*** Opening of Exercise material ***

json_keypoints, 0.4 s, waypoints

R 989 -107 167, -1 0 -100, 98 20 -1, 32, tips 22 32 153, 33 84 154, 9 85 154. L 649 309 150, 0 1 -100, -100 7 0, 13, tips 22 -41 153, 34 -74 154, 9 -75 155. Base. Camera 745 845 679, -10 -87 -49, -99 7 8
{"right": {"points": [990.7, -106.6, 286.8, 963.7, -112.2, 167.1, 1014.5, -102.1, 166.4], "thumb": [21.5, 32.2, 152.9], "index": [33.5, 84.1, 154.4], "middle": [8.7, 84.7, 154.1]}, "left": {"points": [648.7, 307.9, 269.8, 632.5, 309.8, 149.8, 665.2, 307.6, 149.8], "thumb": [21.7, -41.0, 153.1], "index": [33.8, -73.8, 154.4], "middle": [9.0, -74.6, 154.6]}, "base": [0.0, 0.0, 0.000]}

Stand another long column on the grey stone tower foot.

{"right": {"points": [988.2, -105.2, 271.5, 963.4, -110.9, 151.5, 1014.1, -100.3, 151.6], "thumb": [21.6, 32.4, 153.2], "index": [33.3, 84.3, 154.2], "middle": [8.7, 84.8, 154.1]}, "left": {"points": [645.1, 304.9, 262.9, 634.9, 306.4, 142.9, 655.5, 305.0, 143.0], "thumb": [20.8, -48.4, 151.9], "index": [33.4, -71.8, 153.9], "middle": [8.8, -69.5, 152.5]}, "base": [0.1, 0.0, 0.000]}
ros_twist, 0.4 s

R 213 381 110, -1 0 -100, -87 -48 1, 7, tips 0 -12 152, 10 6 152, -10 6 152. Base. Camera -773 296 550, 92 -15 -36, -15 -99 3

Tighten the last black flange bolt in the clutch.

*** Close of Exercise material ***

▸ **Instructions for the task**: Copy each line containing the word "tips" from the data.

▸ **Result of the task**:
R 989 -107 167, -1 0 -100, 98 20 -1, 32, tips 22 32 153, 33 84 154, 9 85 154. L 649 309 150, 0 1 -100, -100 7 0, 13, tips 22 -41 153, 34 -74 154, 9 -75 155. Base. Camera 745 845 679, -10 -87 -49, -99 7 8
R 213 381 110, -1 0 -100, -87 -48 1, 7, tips 0 -12 152, 10 6 152, -10 6 152. Base. Camera -773 296 550, 92 -15 -36, -15 -99 3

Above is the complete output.